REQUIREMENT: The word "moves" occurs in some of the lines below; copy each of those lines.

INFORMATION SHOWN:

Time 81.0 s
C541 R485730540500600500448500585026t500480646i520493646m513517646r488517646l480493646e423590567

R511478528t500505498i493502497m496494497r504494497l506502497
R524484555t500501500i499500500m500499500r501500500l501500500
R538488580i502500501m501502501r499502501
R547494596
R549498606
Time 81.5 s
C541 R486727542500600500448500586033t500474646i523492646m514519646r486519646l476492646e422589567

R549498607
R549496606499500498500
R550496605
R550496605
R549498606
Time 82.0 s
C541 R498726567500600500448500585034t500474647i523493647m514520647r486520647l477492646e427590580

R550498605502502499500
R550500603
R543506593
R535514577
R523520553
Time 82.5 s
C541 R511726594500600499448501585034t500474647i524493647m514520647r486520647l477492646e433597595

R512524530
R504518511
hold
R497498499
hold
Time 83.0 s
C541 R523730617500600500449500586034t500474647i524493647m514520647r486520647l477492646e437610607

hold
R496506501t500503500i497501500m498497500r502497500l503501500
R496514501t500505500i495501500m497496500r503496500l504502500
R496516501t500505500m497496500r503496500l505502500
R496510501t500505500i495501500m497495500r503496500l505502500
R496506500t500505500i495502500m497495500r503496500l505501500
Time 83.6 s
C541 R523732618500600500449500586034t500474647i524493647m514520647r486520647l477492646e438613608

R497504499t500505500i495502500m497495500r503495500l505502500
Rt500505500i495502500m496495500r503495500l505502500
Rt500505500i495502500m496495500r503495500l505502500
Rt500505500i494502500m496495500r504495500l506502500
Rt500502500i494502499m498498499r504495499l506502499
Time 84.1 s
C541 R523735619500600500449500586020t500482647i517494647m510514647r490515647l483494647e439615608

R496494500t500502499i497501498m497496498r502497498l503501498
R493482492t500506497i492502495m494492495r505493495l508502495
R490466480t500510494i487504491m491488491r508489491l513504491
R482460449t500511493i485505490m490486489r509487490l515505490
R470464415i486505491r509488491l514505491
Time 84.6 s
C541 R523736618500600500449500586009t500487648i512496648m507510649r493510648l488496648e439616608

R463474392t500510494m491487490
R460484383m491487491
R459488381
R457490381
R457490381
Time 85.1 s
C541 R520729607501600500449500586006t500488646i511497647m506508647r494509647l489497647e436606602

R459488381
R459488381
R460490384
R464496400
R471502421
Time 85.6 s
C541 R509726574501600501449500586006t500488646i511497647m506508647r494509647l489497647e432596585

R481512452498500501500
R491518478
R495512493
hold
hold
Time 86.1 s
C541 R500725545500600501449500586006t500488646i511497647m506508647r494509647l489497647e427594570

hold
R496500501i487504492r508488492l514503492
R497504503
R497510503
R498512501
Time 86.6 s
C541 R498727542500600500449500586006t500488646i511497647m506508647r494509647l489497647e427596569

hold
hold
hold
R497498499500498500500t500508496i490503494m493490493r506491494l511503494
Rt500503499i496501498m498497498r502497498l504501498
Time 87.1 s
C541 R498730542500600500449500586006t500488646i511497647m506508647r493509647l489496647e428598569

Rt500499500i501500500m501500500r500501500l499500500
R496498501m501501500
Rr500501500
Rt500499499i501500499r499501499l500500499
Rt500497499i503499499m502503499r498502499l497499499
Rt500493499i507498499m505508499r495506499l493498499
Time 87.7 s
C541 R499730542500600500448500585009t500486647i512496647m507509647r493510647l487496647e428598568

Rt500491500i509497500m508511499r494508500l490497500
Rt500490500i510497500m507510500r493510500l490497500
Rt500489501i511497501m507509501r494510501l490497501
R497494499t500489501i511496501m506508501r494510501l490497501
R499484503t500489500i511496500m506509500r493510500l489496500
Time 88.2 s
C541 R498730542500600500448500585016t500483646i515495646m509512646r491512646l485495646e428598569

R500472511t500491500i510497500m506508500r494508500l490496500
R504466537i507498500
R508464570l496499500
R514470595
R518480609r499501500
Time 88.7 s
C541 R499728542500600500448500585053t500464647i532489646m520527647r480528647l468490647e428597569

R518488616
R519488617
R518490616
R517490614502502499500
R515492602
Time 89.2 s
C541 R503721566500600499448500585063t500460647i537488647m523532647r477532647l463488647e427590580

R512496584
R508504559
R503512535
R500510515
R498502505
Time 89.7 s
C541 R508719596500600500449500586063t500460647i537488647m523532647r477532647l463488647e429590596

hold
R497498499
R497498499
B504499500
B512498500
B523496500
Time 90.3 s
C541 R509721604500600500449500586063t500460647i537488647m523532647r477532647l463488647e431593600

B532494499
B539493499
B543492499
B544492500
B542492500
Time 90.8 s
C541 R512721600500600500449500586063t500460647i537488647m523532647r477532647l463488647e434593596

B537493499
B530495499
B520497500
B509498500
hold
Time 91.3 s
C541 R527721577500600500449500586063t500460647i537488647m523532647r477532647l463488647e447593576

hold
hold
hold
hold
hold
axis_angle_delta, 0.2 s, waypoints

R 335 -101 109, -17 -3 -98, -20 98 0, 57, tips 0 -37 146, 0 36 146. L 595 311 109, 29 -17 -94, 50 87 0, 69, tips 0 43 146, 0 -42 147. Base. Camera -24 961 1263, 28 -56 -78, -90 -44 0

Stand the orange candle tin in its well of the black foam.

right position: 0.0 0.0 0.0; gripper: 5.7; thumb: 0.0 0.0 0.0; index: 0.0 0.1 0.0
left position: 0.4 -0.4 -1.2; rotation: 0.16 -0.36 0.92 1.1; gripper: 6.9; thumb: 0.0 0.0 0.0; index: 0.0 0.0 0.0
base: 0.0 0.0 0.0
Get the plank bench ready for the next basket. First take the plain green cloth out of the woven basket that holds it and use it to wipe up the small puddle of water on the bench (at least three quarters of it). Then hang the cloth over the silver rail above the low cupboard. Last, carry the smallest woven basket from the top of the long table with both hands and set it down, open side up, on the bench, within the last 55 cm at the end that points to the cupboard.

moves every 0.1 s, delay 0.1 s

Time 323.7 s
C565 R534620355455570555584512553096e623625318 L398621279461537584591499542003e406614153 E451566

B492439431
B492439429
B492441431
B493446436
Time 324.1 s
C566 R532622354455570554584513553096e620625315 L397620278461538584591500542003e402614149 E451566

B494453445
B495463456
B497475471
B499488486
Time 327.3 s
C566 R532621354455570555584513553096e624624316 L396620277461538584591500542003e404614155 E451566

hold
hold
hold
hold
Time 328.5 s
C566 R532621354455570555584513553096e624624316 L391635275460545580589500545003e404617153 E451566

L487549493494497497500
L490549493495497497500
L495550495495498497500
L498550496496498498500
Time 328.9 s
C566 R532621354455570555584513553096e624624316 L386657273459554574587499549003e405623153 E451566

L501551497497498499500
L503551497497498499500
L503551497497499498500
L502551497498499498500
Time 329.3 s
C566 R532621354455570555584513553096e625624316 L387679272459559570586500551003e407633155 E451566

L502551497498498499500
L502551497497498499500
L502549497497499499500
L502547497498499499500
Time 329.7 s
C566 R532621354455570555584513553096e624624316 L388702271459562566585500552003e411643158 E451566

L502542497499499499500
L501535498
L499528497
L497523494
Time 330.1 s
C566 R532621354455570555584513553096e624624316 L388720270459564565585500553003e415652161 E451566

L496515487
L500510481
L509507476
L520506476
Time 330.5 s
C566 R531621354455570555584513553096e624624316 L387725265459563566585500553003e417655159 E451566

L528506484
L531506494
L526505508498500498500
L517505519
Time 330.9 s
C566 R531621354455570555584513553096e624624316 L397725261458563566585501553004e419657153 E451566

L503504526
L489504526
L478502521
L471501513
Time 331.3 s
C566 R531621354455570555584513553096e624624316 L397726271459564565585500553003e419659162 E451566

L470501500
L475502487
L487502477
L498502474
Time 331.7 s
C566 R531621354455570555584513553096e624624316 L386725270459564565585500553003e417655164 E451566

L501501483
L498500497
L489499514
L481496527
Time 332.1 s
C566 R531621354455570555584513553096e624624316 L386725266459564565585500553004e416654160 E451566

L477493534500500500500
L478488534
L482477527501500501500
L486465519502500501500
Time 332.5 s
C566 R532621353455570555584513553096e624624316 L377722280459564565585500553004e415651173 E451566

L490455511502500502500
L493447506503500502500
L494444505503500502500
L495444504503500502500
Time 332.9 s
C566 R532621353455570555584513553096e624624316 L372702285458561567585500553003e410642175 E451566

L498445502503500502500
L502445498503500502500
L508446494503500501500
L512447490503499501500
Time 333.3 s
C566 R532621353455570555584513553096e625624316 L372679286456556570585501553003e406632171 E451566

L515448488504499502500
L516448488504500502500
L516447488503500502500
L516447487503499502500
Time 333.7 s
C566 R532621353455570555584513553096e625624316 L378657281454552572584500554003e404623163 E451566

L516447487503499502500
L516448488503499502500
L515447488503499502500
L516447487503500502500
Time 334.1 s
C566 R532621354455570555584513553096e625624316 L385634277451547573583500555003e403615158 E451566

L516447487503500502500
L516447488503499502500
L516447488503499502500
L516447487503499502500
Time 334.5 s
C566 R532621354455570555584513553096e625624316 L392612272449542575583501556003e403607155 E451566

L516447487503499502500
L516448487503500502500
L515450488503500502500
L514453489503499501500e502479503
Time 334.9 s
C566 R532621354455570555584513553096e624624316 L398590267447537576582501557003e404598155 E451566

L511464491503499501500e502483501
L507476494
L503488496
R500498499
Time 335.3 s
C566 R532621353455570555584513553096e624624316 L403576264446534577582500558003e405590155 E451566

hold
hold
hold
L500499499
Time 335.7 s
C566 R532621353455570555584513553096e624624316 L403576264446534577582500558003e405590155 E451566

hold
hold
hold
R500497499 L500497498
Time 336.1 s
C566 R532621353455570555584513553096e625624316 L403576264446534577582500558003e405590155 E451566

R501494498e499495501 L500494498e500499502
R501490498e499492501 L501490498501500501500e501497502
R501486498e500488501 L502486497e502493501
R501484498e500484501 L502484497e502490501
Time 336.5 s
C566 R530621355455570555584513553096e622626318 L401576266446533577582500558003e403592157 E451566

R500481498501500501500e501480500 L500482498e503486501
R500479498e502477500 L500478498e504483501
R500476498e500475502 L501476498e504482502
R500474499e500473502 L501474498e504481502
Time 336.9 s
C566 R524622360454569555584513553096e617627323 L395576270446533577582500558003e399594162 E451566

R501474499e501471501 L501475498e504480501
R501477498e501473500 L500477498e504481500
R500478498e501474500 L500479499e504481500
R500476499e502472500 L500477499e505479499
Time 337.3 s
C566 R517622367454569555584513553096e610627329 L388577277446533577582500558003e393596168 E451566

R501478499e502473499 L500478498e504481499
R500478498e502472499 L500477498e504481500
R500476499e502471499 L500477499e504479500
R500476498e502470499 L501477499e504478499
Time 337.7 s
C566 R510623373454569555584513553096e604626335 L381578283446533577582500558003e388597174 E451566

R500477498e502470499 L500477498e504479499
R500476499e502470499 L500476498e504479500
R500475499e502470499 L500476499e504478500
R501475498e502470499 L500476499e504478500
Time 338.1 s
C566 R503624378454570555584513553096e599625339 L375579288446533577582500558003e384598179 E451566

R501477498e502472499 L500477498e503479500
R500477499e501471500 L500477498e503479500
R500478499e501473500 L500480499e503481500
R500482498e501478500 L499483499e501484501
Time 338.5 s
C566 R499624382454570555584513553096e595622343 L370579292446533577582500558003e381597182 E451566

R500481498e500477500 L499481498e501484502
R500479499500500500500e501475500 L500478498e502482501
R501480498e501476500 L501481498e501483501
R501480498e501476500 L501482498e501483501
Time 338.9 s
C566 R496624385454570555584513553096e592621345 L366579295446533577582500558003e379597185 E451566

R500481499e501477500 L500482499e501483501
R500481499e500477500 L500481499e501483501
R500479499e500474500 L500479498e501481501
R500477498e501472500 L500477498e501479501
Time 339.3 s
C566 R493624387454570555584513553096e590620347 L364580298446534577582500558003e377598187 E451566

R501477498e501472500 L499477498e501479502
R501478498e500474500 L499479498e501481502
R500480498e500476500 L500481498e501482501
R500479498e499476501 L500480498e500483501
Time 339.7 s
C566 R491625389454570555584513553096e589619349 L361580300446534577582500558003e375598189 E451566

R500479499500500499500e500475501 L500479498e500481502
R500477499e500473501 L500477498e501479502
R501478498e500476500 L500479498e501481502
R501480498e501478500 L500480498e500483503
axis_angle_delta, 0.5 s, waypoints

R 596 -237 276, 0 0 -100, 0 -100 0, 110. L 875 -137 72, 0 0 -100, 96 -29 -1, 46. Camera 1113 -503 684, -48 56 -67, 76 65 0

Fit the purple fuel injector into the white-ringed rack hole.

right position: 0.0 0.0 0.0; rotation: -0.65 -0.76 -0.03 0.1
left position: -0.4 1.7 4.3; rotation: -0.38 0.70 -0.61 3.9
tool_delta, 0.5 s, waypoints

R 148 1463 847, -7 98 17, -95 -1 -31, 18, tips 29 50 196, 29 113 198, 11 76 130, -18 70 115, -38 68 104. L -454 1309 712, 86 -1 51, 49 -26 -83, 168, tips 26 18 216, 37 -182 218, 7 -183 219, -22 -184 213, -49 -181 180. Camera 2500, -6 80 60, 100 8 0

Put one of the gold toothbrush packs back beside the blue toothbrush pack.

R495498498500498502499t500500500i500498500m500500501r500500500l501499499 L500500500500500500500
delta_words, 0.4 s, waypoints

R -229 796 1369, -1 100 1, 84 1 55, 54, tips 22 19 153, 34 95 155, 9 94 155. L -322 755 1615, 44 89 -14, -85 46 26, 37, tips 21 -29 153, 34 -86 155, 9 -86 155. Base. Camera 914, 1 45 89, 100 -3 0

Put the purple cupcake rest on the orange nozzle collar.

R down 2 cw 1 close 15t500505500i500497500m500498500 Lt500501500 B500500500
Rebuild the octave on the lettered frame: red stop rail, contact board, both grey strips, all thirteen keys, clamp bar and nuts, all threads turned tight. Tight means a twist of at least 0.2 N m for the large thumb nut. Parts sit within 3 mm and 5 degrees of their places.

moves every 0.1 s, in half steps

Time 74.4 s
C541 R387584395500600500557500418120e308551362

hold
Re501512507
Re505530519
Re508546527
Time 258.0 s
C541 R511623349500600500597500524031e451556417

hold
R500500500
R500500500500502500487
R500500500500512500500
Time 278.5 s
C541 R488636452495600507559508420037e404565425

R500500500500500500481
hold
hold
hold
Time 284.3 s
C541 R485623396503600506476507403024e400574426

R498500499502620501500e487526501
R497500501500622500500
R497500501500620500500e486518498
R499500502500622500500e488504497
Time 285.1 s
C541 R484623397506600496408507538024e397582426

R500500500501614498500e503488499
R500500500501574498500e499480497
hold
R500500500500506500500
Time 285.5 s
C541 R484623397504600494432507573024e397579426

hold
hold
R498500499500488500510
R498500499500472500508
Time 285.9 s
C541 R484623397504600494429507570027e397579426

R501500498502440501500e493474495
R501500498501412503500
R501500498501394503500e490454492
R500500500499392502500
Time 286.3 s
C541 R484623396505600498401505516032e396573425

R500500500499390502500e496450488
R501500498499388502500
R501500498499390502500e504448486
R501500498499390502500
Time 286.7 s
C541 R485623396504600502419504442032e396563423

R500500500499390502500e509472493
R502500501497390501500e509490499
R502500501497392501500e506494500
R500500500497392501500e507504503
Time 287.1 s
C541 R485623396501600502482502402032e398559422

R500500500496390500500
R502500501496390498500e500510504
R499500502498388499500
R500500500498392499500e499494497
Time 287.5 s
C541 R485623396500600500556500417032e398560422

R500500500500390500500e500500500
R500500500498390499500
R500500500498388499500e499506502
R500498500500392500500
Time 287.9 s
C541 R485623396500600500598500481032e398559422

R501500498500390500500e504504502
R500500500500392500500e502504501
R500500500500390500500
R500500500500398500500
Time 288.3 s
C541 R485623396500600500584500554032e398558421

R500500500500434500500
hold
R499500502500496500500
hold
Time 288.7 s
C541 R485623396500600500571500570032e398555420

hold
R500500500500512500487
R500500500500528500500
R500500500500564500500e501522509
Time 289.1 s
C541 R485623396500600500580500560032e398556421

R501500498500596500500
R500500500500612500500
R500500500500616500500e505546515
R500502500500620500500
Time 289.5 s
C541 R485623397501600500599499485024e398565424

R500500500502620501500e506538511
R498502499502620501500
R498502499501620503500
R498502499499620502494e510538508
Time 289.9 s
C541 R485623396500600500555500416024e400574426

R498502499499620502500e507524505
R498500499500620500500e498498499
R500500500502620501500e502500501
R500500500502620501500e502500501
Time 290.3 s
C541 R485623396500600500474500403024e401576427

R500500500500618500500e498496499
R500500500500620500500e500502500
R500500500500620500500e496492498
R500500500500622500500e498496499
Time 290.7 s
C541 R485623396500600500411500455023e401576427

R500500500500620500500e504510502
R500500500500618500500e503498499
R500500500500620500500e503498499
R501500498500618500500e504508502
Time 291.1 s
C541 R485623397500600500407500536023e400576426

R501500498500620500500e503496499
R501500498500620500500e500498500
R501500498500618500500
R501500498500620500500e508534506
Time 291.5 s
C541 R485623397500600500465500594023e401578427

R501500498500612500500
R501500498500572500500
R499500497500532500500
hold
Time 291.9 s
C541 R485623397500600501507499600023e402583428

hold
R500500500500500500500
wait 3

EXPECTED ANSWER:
moves every 0.1 s, delay 0.1 s
moves every 0.1 s, in half steps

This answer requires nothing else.